Step 5. Install the chart version 4.44.0¶
To restore the previous backup, install the new release without the migration job running or the deployments accessing the DB as it is empty. Set the migrations job to false in the custom-values.yaml file and decrease the replica count to 0 for both the app and worker:
# custom-values.yaml
app:
replica: 0
worker:
replica: 0
odata:
enabled: false
migration:
enabled: false
Install the new version of the chart:
helm install cognigy-live-agent oci://cognigy.azurecr.io/helm/live-agent --version 4.44.0 --namespace live-agent -f custom-values.yaml
Then the only pods running will be the EFS, PostgreSQL and Redis ones.
Step 6. Restore backup to the new PostgreSQL pod¶
Attach a shell to the PostgreSQL backup pod and restore the 'live_agent_production' database to the new PostgreSQL pod.
# Log in to the postgres-backup-0 pod
kubectl exec -n live-agent -it postgres-backup-0 -- bash
# Get the password of the new PostgreSQL from the `cognigy-live-agent-postgresql` secret key `postgres-password` and export it to `PGPASSWORD` environment variable
export PGPASSWORD=<password>
# Connect to the newly deployed PostgreSQL DB with the `psql` command
psql --host cognigy-live-agent-postgresql -U postgres -d postgres -p 5432
# List details of DBs
\l+
DROP DATABASE live_agent_production;
create database live_agent_production;
grant all privileges on database live_agent_production to postgres;
# List details of DBs
\l+
# quit
\q
cd /mnt/postgres-backup/
# Restore the data from old postgres. This takes some time
nohup time psql --host cognigy-live-agent-postgresql -U postgres -d live_agent_production < live_agent_production-postgres-dump.sql &
# (Optional) Once restored, check postgres disk usages
PGPASSWORD=postgres psql --host cognigy-live-agent-postgresql -U postgres -d postgres -p 5432
# List details of DBs
\l+
Step 7. Change custom-values.yaml¶
Enable the migration job and increase the replica count to the desired number for the app and worker in the custom-values.yaml file.
# custom-values.yaml
app:
replica: 2
worker:
replica: 3
# In case the OData service was enabled, enable it again
odata:
enabled: true
migration:
enabled: true
Upgrade the chart.
helm upgrade cognigy-live-agent oci://cognigy.azurecr.io/helm/live-agent --version 4.44.0 --namespace live-agent -f custom-values.yaml
Step 8. Attach a shell and remove the onboarding variable¶
Attach the shell to the app pod and remove the onboarding variable in Redis. It ensures that the onboarding screen is not shown after accessing Live Agent.
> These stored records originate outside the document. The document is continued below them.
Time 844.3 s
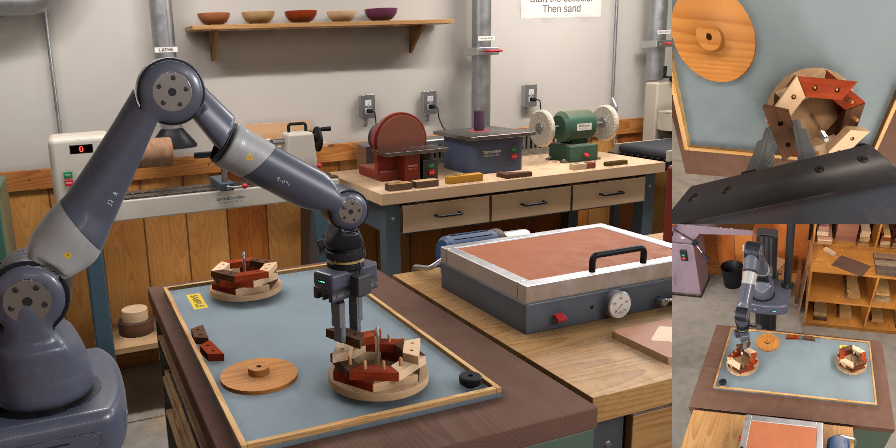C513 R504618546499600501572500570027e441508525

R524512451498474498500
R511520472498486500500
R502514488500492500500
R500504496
# Attach a shell to the app pod
kubectl exec -n live-agent -it cognigy-live-agent-app-xxxxxxxxxx -- /bin/sh
# Execute a Rails console
RAILS_ENV=production bundle exec rails c
# Remove the onboarding variable from Redis
::Redis::Alfred.delete(::Redis::Alfred::CHATWOOT_INSTALLATION_ONBOARDING)
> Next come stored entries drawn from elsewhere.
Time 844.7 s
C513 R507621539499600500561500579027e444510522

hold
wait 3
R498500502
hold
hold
Step 9. Access Live Agent and verify the content¶
Check existing conversations and settings to ensure everything is working as expected. Once everything has been checked, you can delete the backup.
# Delete the backup pod deployment, service, Storage Class and pvc
kubectl delete statefulset -n live-agent postgres-backup
kubectl delete service -n live-agent postgres-backup
kubectl delete sc postgres-backup
kubectl delete pvc -n live-agent <postgres-backup-pvc>
Remember to review that the released persistent volumes are deleted. If you have any issues, contact technical support.